Morocco has been praised by observers for its relatively light response to the widespread demonstrations of recent months. In fact, pluralism and tolerance have been a mainstay of Moroccan culture for generations. The state has acknowledged past human rights violations and initiated a process to compensate victims of the regime of the king's father, who ruled until his death in 1999. The new king promptly committed to turn a new page in Moroccan history -- fostering civil society while making amends for past wrongs.

These reforms were hailed in their time, but a decade later, more ambitious steps have begun. The need to do so became evident after the 2007 elections, when voter turnout dipped to 37 percent, indicating that the population felt disenfranchised. A year later, the Socialist Union of Popular Forces, the country's oldest opposition party, called for a parliamentary monarchy at its annual congress.

The February 20 protest movement has thus acted as an accelerator, not a catalyst. Unlike in other Arab countries, most protesters did not call for the fall of the monarchy, but simply demanded the end of absolutism and corruption.

For the most part, police did not intervene to break up these protests. It was only when radical Islamists sought to hijack the demonstrations that the security services intervened. When one protester died of injuries stemming from a confrontation with police, the counsel for the king opened an investigation and censured the National Brigade of the Judiciary Police, an elite police structure, calling for changes in police policy.

Morocco's protest movement is heterogeneous. Most mainstream political parties support it, lending legitimacy and organizational structure to the young leadership. But other elements are also involved, notably the Islamists of al-Adl wal-Ihsan and the Maoists who belong to a party called an-Nahj. The former are in principle banned but tolerated, while the latter are a legal party.
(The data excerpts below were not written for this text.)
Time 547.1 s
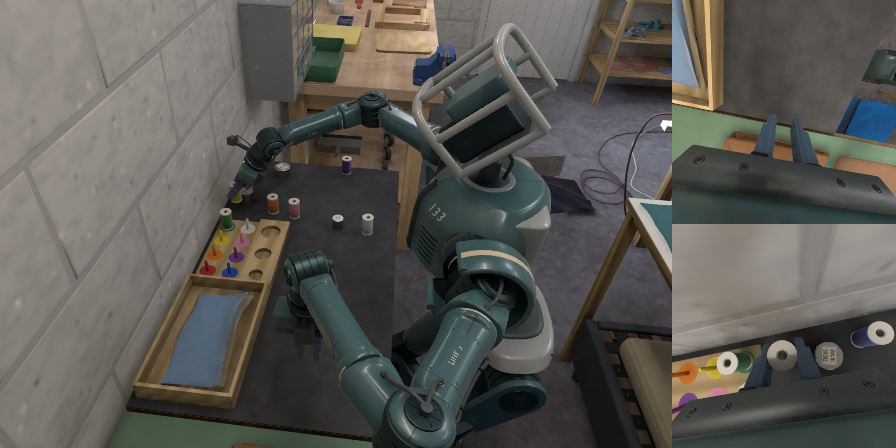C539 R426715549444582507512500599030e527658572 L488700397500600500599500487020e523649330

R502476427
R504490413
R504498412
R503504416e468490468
These two currents are anti-monarchical. The Islamists, supporters of Sheikh Abd al-Salam Yasin and proponents of a pan-Islamic caliphate, believe that democracy can be used to achieve their ends -- but see it only as a steppingstone to achieve their ultimate goal. The Maoists want an anti-capitalist revolution. These two movements are a minority of the protesters, though al-Adl wal-Ihsan is a structured organization with a membership thought to be in the tens of thousands.
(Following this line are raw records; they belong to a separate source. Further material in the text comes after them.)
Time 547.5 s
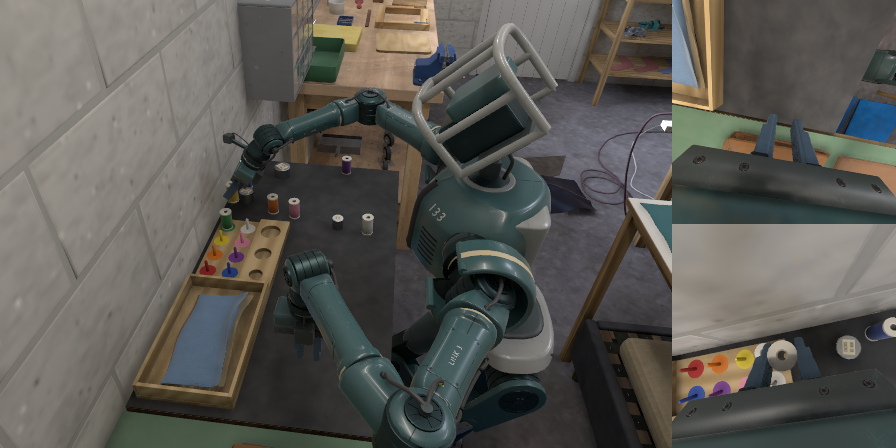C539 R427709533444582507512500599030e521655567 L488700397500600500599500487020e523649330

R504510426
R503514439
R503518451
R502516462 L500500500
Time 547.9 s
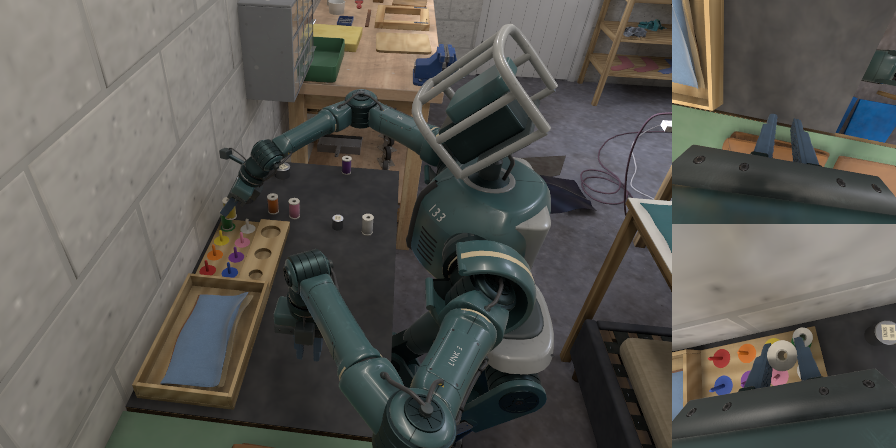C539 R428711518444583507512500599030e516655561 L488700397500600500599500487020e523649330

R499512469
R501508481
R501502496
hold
In endorsing many of the demands of the majority of protesters as expressed in the February 20 movement, the monarchy has gained the momentum in the ongoing debate about democratization. Although it will be necessary for Morocco's democracy activists to maintain pressure on the king to make good on his promises, Morocco's future belongs to those who are calling for a parliamentary monarchy rather than those who embrace an Islamist or anti-capitalist vision for the country.

While the past year's events have clearly highlighted the antagonistic relationship between the people and their rulers in many countries across North Africa and the Middle East, the king's guarantees of constitutional reform show that Morocco is indeed a special case. The protest movement in the kingdom is not calling for an end to the regime because there is already a political outlet, within the framework of the present system, for them to air their complaints. In Egypt and Tunisia, by contrast, protesters had no hope that their grievances would receive a hearing and could only demand an end to the regime.

Morocco's king may not be perfect, but he has by and large heeded the street's calls for real change. If only other monarchs in the region would do the same.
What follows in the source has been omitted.